Hotz’s system is based on a matrix of vacuum-sealed copper tubes coated with a thin layer of aluminum and aluminum oxide. For heating a liquid, this arrangement is much more efficient that conventional solar panels.

“The set-up allows up to 95 percent of the sunlight to be absorbed with very little being lost as heat to the surroundings,” Hotz explained in a recent article from Duke University. “This is crucial because it permits us to achieve temperatures of well over 200 degrees Celsius within the tubes.”

In contrast, according to Hotz a typical solar collector can only heat water up to 70 degrees Celsius.

Hotz is not the only researcher to explore the potential for solar powered fuel cells to provide low cost, clean, renewable energy for individual buildings.

At MIT, Daniel Nocera is leading a research team that is developing an electronic silicon-based “artificial leaf” about the size of a playing card.

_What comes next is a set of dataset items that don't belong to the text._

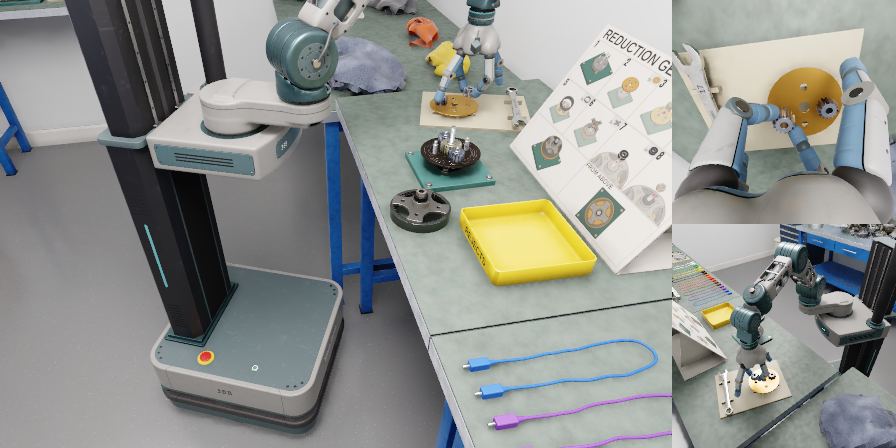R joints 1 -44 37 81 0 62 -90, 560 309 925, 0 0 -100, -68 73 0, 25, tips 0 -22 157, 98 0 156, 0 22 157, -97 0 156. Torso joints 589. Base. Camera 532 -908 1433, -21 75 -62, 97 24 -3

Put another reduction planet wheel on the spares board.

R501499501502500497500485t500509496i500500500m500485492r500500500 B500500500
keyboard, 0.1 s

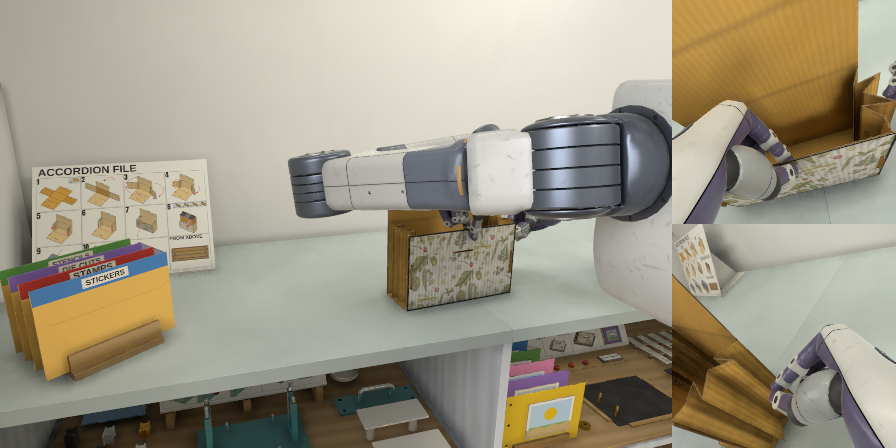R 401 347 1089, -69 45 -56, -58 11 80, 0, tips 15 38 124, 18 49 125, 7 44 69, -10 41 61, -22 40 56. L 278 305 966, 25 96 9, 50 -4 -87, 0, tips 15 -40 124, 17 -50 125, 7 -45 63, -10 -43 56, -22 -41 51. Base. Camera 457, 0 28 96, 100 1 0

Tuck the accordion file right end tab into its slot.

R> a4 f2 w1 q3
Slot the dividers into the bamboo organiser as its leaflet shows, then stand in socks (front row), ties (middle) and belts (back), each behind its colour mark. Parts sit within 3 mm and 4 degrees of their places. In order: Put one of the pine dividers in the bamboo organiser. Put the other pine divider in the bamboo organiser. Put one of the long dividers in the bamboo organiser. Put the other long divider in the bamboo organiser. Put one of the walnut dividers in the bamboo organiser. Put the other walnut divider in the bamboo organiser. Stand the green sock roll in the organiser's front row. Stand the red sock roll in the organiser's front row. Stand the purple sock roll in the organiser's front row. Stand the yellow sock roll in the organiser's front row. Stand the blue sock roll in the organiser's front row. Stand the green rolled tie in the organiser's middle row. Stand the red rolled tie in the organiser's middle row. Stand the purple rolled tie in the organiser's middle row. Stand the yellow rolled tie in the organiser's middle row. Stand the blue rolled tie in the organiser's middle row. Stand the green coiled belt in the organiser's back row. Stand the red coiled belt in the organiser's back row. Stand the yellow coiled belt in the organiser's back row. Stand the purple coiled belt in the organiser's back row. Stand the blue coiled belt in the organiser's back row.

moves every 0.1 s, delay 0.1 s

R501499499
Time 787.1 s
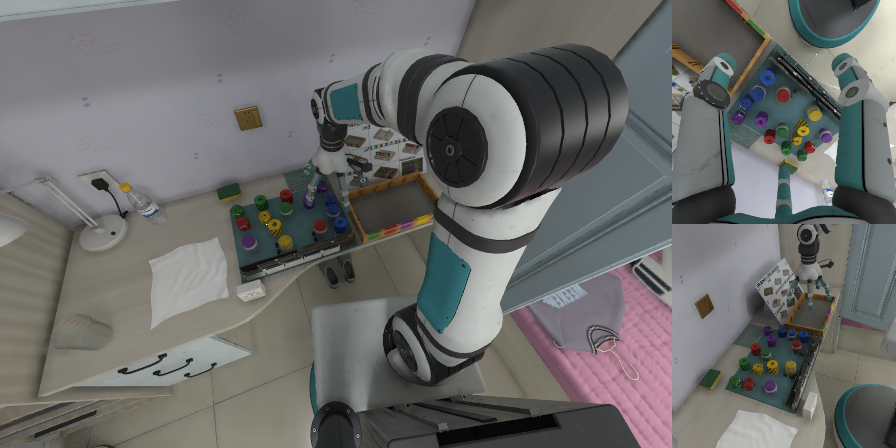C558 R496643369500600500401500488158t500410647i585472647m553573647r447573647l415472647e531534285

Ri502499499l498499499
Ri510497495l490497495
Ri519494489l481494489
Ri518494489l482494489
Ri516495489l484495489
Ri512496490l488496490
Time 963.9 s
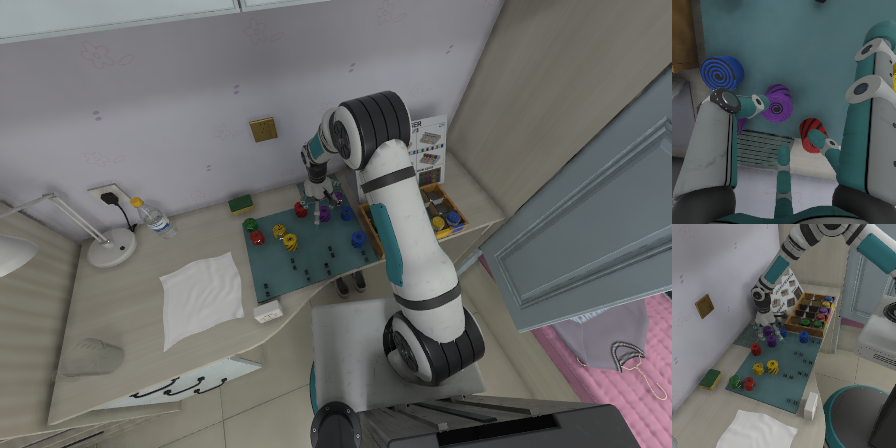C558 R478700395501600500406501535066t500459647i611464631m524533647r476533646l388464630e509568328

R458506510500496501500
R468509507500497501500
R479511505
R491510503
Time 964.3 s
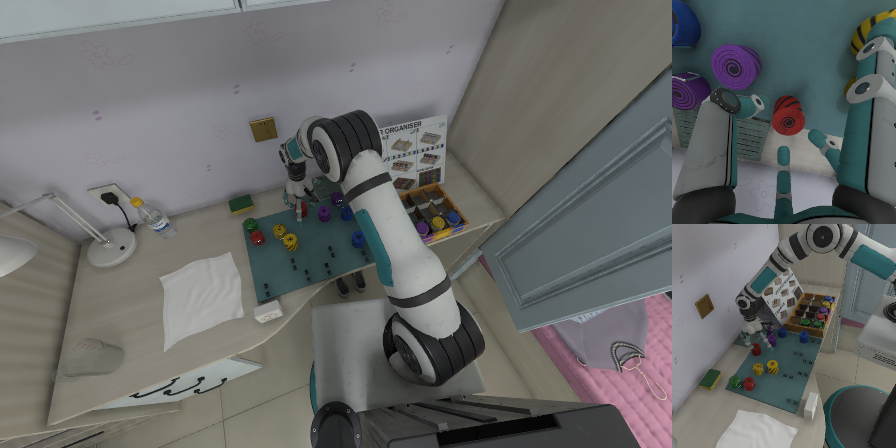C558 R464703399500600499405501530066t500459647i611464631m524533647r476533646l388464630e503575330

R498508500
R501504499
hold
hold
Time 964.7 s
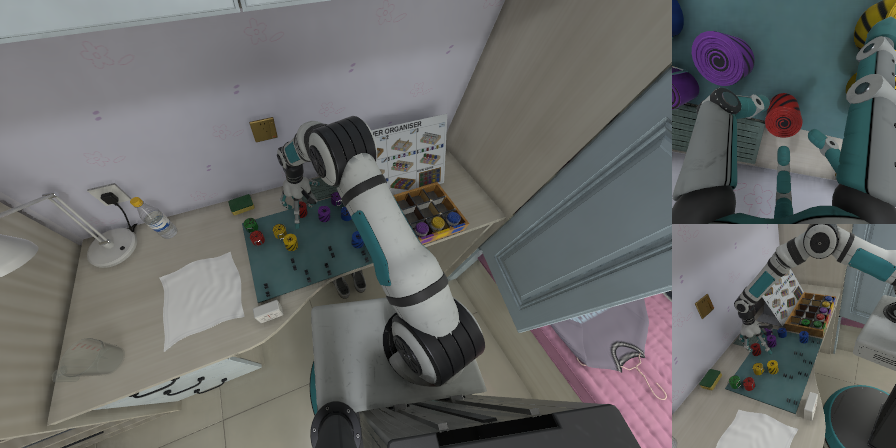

When dipped in a gallon jug of water exposed to bright sunlight, the device sets off a chemical reaction that produces hydrogen, and the hydrogen would be used to power a small fuel cell.

So far, Hotz’s design is yielding an installation cost of about $7,900, which is far more expensive than a conventional diesel generator. However, over the long run it could compete with fossil fuels on operating costs. As a large-scale system it could also provide building owners with income at least part of the year, when it could generate excess energy that would be sold back to the grid.

Nocera’s team is focused closely on a less expensive, smaller scale unit that could be affordable to households in developing countries as well as in the U.S.

“Our goal is to make each home its own power station,” said Nocera in a recent MIT article. “We’re working toward development of ‘personalized’ energy units.”